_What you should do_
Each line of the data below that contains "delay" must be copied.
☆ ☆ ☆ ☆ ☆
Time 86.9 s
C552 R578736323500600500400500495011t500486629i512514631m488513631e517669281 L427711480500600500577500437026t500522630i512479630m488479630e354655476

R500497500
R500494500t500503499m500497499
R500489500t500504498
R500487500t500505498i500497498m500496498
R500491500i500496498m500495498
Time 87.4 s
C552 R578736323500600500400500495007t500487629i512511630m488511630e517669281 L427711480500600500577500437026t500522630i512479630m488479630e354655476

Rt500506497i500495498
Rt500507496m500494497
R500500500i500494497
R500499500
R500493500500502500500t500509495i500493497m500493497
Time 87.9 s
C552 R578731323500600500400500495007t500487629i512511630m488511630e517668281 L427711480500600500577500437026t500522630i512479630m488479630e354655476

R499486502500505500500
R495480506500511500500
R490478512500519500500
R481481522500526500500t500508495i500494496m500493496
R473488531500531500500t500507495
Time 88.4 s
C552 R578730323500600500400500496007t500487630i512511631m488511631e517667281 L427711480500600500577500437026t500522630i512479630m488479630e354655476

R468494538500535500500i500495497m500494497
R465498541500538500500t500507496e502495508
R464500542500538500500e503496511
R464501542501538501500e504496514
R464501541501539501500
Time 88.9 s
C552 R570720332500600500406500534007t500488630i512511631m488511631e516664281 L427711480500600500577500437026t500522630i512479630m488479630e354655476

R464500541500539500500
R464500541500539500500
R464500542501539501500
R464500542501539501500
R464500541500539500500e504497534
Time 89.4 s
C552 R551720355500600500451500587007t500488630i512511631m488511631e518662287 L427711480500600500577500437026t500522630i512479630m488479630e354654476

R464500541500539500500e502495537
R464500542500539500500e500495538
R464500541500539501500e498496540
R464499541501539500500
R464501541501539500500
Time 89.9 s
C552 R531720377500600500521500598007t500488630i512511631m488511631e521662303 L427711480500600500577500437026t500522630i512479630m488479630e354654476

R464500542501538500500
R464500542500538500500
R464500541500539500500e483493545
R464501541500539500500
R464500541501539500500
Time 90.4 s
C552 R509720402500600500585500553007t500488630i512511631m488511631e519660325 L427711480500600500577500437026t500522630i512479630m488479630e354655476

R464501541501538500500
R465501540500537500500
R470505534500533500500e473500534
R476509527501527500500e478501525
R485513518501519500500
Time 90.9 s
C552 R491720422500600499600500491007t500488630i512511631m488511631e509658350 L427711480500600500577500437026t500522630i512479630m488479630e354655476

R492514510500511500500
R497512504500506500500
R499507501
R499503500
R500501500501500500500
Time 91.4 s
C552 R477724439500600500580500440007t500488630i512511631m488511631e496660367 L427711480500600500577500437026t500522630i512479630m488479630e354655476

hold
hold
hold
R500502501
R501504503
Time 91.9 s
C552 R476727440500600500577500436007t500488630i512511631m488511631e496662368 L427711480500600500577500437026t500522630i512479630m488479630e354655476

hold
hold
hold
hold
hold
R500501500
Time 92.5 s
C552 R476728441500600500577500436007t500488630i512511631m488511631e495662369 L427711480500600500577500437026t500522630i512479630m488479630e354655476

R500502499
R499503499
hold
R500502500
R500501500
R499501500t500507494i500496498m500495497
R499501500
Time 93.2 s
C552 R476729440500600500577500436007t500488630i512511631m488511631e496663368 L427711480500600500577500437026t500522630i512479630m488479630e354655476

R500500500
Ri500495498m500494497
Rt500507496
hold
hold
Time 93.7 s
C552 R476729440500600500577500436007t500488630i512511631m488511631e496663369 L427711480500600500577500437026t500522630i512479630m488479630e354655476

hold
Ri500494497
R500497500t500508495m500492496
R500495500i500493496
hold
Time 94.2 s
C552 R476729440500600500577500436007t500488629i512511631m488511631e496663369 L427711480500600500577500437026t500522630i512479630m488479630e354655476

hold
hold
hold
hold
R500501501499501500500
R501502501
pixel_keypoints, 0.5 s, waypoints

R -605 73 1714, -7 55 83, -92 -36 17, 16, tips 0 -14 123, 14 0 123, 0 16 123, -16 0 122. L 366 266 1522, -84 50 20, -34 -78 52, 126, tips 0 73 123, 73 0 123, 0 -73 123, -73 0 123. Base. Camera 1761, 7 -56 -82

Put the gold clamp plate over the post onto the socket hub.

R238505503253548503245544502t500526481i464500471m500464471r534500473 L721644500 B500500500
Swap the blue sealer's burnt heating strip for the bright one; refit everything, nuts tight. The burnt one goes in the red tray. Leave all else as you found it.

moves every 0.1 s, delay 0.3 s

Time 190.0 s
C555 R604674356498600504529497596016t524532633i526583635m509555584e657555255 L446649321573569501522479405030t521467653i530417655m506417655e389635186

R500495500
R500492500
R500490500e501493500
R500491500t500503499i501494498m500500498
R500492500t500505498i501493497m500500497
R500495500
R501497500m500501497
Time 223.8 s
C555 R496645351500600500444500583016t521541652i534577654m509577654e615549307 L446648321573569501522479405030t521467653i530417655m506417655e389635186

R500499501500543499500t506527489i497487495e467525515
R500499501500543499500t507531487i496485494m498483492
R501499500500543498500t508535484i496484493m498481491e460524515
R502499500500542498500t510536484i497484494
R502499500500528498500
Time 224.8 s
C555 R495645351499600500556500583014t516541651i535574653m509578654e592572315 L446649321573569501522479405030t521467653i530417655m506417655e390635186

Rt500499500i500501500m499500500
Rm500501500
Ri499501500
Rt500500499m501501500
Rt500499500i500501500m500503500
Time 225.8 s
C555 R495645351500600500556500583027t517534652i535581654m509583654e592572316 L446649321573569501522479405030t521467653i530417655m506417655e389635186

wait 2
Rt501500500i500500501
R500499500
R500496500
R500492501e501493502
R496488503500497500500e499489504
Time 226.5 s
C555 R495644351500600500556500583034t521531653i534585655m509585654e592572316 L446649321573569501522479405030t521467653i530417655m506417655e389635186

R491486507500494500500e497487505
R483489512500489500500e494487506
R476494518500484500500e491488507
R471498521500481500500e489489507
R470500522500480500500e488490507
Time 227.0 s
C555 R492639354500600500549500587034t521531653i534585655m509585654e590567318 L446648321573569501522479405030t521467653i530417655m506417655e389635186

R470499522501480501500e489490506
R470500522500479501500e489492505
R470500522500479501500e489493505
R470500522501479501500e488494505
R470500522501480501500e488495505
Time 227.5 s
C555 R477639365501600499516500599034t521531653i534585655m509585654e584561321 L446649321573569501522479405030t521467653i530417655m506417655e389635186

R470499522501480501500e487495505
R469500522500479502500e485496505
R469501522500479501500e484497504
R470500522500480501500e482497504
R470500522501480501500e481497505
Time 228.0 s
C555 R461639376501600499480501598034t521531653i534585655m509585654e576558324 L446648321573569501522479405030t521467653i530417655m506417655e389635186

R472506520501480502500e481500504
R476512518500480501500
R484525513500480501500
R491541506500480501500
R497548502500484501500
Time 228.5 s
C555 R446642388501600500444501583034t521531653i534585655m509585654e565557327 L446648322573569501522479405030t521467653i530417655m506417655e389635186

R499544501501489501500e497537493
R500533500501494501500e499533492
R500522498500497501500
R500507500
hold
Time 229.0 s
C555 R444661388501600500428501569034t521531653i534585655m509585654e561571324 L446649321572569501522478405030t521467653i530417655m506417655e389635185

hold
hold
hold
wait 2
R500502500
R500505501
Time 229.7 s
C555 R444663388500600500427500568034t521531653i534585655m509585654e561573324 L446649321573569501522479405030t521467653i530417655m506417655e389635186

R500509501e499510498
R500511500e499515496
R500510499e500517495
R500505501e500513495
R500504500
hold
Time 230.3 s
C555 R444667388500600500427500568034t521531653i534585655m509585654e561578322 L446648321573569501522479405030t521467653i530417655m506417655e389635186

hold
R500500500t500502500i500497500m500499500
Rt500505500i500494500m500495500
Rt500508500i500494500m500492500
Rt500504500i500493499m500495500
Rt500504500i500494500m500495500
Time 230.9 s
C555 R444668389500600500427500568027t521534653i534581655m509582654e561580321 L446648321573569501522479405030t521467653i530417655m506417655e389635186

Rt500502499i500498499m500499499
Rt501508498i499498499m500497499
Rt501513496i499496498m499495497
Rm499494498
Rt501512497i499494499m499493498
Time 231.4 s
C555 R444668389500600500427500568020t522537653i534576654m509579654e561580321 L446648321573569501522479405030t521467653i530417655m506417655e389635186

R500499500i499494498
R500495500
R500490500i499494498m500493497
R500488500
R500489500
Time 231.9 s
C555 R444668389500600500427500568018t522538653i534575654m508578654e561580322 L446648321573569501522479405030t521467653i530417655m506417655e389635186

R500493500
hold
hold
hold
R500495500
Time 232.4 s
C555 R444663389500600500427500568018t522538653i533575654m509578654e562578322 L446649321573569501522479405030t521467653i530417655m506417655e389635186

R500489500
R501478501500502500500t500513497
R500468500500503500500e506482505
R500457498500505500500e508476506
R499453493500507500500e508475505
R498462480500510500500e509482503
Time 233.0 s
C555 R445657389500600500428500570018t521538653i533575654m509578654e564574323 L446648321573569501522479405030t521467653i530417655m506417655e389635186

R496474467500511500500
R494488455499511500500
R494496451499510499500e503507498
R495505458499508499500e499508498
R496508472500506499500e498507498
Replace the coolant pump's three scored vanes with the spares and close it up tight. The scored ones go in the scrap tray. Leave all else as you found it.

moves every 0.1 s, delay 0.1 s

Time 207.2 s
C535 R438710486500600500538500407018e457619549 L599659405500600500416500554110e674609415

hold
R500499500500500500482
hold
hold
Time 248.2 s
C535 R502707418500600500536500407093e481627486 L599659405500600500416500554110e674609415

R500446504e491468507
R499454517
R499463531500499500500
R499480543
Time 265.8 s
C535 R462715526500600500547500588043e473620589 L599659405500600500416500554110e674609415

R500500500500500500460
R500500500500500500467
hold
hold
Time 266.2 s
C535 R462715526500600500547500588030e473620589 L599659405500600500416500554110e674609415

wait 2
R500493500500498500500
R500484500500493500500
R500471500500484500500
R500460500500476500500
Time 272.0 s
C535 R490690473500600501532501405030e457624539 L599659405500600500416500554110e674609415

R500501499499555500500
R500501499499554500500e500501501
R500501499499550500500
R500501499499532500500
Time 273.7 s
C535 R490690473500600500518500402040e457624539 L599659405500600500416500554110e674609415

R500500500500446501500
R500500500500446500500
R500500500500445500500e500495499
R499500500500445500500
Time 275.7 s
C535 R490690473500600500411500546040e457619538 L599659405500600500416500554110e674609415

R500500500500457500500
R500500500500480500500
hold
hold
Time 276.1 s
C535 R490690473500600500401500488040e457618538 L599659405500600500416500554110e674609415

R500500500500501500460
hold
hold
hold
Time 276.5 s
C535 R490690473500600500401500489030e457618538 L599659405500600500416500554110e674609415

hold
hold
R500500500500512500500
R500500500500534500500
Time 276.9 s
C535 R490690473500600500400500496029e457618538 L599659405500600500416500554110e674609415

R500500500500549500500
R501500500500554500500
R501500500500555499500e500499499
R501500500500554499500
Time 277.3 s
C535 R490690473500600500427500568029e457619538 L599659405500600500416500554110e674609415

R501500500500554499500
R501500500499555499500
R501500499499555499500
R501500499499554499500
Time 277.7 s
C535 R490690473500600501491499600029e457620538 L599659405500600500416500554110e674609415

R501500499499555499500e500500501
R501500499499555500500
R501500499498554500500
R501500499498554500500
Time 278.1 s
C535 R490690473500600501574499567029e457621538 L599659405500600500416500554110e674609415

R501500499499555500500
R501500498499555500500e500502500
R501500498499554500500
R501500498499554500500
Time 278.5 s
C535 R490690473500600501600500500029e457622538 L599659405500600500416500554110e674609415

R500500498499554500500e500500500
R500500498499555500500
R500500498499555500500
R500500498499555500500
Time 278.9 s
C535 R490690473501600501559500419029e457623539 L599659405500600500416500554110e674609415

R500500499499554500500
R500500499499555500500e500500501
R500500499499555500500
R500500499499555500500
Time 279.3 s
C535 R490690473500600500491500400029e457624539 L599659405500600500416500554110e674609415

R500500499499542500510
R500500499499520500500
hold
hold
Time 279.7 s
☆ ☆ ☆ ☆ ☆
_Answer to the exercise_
moves every 0.1 s, delay 0.3 s
moves every 0.1 s, delay 0.1 s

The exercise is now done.